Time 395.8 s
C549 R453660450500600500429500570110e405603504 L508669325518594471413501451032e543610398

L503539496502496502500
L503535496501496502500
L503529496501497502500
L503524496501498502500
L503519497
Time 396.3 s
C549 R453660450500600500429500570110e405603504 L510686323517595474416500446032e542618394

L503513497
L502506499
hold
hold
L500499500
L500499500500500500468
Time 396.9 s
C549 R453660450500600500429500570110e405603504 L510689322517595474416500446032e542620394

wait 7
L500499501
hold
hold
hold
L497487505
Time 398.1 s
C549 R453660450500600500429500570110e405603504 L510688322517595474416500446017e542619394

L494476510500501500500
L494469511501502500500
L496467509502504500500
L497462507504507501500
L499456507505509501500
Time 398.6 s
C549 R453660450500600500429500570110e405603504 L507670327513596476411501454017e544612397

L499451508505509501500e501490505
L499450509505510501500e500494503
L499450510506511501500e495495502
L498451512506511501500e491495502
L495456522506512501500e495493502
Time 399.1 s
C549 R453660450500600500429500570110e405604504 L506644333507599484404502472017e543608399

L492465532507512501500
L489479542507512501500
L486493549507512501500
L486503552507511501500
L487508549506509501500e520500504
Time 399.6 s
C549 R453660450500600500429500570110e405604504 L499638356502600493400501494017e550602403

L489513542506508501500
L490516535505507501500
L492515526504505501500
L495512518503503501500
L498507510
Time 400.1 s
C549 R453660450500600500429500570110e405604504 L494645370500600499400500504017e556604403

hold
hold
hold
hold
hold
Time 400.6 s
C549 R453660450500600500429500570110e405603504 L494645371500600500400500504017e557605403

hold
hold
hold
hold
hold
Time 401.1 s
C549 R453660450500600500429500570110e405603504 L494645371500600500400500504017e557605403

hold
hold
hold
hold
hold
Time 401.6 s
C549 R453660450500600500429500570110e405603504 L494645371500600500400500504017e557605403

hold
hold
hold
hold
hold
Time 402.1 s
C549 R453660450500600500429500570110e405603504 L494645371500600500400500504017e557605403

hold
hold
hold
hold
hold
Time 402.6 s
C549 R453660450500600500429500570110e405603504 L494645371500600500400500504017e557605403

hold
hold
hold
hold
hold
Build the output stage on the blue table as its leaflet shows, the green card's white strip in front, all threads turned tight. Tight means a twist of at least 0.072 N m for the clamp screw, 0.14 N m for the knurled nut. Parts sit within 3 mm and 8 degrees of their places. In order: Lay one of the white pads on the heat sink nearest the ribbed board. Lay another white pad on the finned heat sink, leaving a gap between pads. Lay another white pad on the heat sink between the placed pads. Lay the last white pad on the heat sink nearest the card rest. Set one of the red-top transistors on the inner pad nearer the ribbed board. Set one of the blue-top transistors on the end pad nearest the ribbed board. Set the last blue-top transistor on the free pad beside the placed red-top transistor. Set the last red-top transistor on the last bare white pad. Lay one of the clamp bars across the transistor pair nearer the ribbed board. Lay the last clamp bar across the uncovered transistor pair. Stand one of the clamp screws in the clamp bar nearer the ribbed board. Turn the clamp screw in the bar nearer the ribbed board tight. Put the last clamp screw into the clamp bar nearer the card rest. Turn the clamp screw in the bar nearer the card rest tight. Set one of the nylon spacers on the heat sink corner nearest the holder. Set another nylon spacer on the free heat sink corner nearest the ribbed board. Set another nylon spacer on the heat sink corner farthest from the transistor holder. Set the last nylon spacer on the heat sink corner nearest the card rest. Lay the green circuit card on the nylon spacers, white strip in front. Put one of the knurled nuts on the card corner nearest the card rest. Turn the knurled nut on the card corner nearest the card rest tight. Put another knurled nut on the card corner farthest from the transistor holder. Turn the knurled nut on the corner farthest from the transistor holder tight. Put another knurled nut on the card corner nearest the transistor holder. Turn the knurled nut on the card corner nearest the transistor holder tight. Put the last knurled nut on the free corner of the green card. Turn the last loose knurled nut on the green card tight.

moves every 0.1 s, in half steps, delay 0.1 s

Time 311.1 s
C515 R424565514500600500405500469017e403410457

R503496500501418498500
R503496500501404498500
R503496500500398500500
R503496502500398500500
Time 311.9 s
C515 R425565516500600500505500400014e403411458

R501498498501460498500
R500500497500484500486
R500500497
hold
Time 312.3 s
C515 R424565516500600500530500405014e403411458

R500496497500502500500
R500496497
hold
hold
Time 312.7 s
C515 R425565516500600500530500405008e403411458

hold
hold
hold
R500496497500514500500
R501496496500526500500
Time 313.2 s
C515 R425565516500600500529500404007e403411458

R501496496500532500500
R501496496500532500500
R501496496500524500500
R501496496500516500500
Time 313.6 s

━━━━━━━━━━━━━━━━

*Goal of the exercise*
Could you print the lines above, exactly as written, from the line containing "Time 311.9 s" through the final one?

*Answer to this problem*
Time 311.9 s
C515 R425565516500600500505500400014e403411458

R501498498501460498500
R500500497500484500486
R500500497
hold
Time 312.3 s
C515 R424565516500600500530500405014e403411458

R500496497500502500500
R500496497
hold
hold
Time 312.7 s
C515 R425565516500600500530500405008e403411458

hold
hold
hold
R500496497500514500500
R501496496500526500500
Time 313.2 s
C515 R425565516500600500529500404007e403411458

R501496496500532500500
R501496496500532500500
R501496496500524500500
R501496496500516500500
Time 313.6 s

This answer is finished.